- Theatrical release poster
- Directed by: Malliyam Rajagopal
- Screenplay by: Malliyam Rajagopal
- Story by: Kannadasan
- Produced by: D. K. Sankar
- Starring: Gemini Ganesan; K. R. Vijaya;
- Cinematography: Nemai Ghosh
- Edited by: R. Devarajan
- Music by: M. S. Viswanathan
- Production company: Anna Productions
- Release date: 11 February 1972;
- Country: India
- Language: Tamil

= Enna Muthalali Sowkiyama =

Enna Muthalali Sowkiyama is a 1972 Indian Tamil-language film directed by Malliyam Rajagopal and produced by D. K. Sankar under Anna Productions. The film stars Gemini Ganesan and K. R. Vijaya. It was released on 11 February 1972.

== Plot ==

Koteeswaram is a textile mill owner whose goondas murder Muthiah, secretary of the mill labour union, for demanding a bonus and declaring a strike. Muthiah's daughter Jaya, a medical student, is in love with Koteeswaram's son without knowing his identity. Another worker is arrested for Muthiah's murder and his son Sethu and Jaya vow to find out the murderer of Muthiah.

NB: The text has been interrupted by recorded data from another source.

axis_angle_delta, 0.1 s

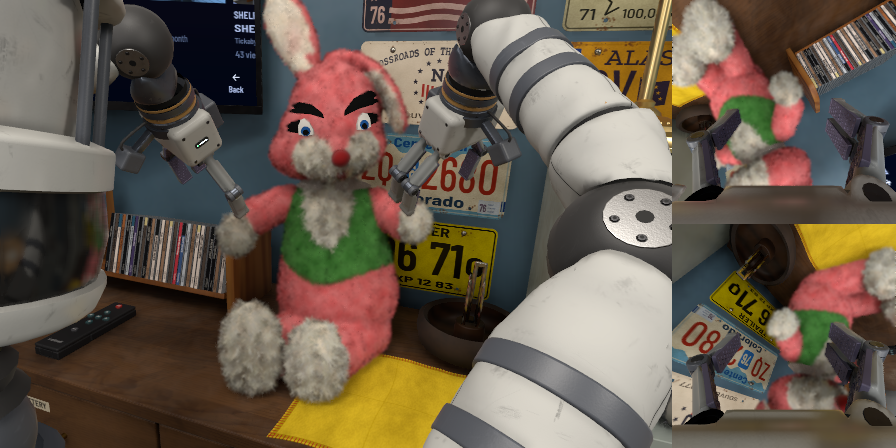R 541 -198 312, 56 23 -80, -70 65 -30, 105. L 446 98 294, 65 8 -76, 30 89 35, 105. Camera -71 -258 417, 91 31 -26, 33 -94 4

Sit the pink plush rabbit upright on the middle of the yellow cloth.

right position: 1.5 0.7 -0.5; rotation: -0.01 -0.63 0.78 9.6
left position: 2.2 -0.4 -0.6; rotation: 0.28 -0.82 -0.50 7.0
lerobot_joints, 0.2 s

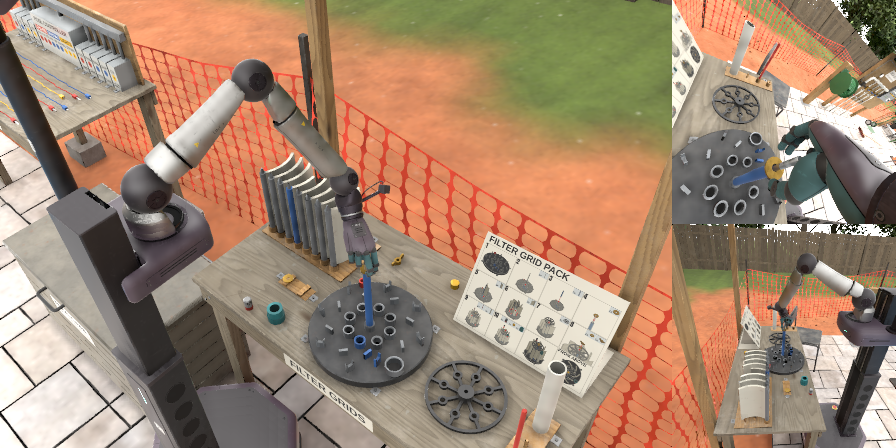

Koteeswaram is finally brought to book.

== Themes ==
Enna Muthalali Sowkiyama deals with labour unrest.

== Soundtrack ==
The soundtrack was composed by M. S. Viswanathan.

Track listing
| No. | Title | Singer(s) | Length |
|---|---|---|---|
| 1. | "Enna Mudalali Sowkkiyama" | L. R. Eswari |  |
| 2. | "Anbai Kurippadu" | S. P. Balasubrahmanyam, Sarala |  |
| 3. | "Vaadi Vaadi" | T. M. Soundararajan |  |
| 4. | "Nalla Kaariyam" | L. R. Eswari |  |
| 5. | "Egypt Nattin" |  |  |

== Reception ==
A writer for Film World said the film's message was conveyed in a "half-hearted" manner by the director, and that the cast performances were its only saving grace.